Penny told her. “Once you get your strength back, you be runnin’ ‘round like ever’body, yes.”

Brooke took her first bite of fish.
She chewed carefully, savoring each bite and thinking she’d never tasted anything so good. The fish was nicely flavored and succulent, and most of all, it warmed her. She was so hungry that she didn’t talk at all. She just listened to everyone else talking while she ate her fill.

Étienne glanced at her.
“You don’t like to talk, no?”

It was an effort to jerk her attention away from the plate, but she finally won the battle and placed her fork down.
“I guess I have been concentrating too much on the food. How rude of me.”

“After only eatin’ broth, I bet dat fish tastes real good,”
Penny commented.

“Yes, it does.
Did you catch these in the Mississippi?” she asked the boys.

“Nope,” Paul spoke up.
“Found a brook wit’ good fresh water instead of de muddy Mississippi.”

Brooke froze as she lifted her cup.
She stared at Paul.

“What’s wrong?” Paul asked.

“That’s my name.”

“What?”
Étienne chuckled. “Fish?”

Brooke laughed, too.
It made her head hurt, so she wished she hadn’t. “No, not fish. My name is Brooke.”

Penny
reached for the gray metal pitcher of water and refilled everyone’s cup. “Dat’s a good start. Mebee when you can tell us you surname name, we can find your home, yes?”

Paul poured
a small puddle of black-strap molasses onto his plate, then he ripped a biscuit apart. As he sopped up the molasses, he said, “Well, one thin’ we do know is you married, yes.”

Brooke frowned.
“How do you know that?”

“Leesten to you,” he said, like she had asked something silly.
He smiled. “’Cause you have on weddin’ rings. I’ve seen dat kind in Nawlins before. So the way I figure, dat’s where you from.” He scratched his head. “Only problem is, you don’t talk like nobody down dere.”

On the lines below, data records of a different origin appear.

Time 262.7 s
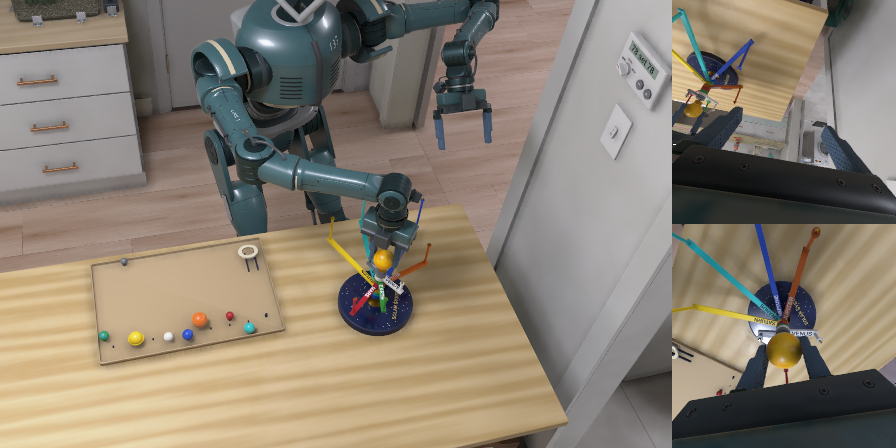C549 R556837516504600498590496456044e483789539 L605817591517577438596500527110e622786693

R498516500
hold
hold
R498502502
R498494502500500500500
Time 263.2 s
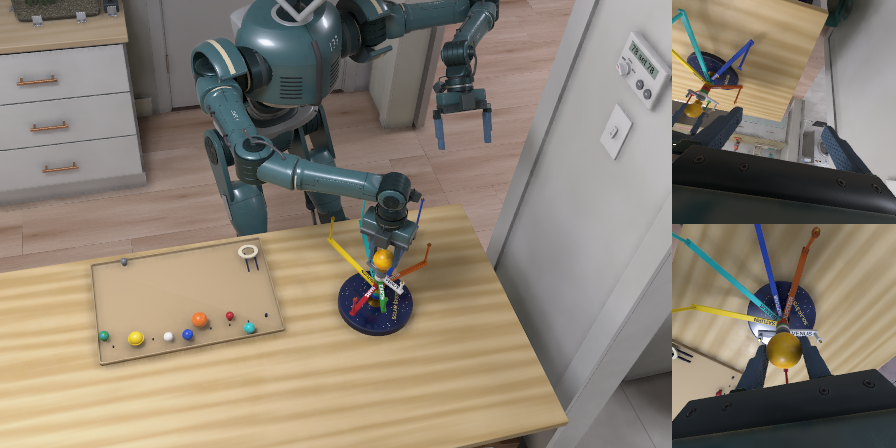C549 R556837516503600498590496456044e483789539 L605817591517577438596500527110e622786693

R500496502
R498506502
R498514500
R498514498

Glancing down at her left hand, Brooke saw not only her gold wedding ring, but also a twinkling red ruby.
Surely she should remember receiving something so beautiful. Why couldn’t she remember? Her husband must truly love her to given her something so valuable. Could it be possible that she might not
want
to remember anything?

“Can you tell me what you saw when you found me?” Brooke asked the boys.